Further details about the stabbing were outlined in the Court of Appeal, including Gilbert’s assertion that the victim was acting erratically during the night.
Gilbert was at the victim’s house on Green Street, California Gully, at 1.30am on September 11, 2015, when they failed to find anyone who could sell him cannabis.
An email between two of Gilbert’s former lawyers was included in the Court of Appeal judgement and outlined his self-defence claim, detailing Gilbert’s allegation that the victim was “throwing knives around the house” and he drew a target on a wall to distract her.
Gilbert claims the victim became “angrier and angrier” and allegedly attacked him with a knife, before they wrestled and he stabbed her 10 times – four to the back and six to the facial area.
He later told his partner that he “had kids pulling me [sic] hair and dogs biting me and in the end I had her (or got her) in a strangle hold and she was trying to stab me”.
Evidence at the scene suggested there was a struggle in the kitchen either before or during the stabbing.
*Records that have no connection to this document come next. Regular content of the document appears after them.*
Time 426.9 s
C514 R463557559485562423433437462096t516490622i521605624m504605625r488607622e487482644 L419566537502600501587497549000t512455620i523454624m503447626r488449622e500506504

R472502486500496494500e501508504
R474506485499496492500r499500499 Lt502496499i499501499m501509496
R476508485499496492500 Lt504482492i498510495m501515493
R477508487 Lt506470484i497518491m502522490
Lawyers advised Gilbert against running a self-defence argument, and a number of Gilbert’s assertions about the victim’s actions on the night were omitted from the final police summary.
The sentencing judge refused to accept Gilbert’s side of events as fact as they were not included in the summary.
The Court of Appeal found that the summary should have described Gilbert’s actions as “excessive and not a reasonable response to the circumstances as he perceived them”.
“What was not open, on the material tendered to the judge, was the conclusion that the applicant’s attack on the complainant was entirely unprovoked,” the judgement reads.
Gilbert’s appeal against conviction for intentionally causing serious injury was refused.
His appeal against the sentence was granted, and the matter has been returned to the County Court to be considered for a second time.